🤖 AI Summary
This paper introduces StrNim—the first Nim variant based on finite strings—where game positions are strings over a finite alphabet, and each move deletes a maximal contiguous substring of identical characters (e.g., “aaa”). The central objective is to characterize P-positions (i.e., losing positions under optimal play).
Method: Leveraging combinatorial game theory and structural string analysis, the authors develop a novel non-numerical, non-vectorial extension of Nim to discrete sequence spaces. They employ induction, symmetry arguments, and pattern-based generalization to derive sufficient conditions for P-positions.
Contribution/Results: The work establishes the first theoretical framework for string-based impartial games, identifying broad classes of P-positions—including periodic strings, palindromic configurations, and strings with bounded run-length repetitions.
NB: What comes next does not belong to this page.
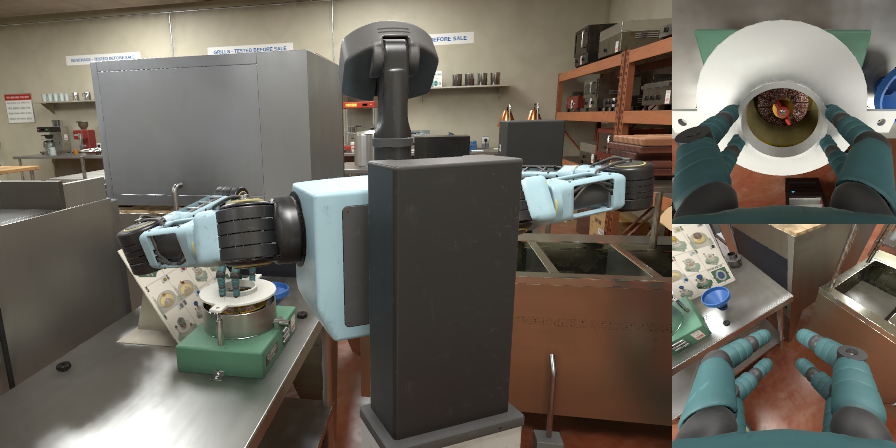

It introduces a new combinatorial model grounded in character repetition and local substring deletion, thereby providing a foundational paradigm for algorithmic analysis and formal modeling of combinatorial games on strings.
📝 Abstract
We propose a variant of Nim, named StrNim. Whereas a position in Nim is a tuple of non-negative integers, that in StrNim is a string, a sequence of characters. In every turn, each player shrinks the string, by removing a substring repeating the same character. As a first study on this new game, we present some sufficient conditions for the positions to be P-positions.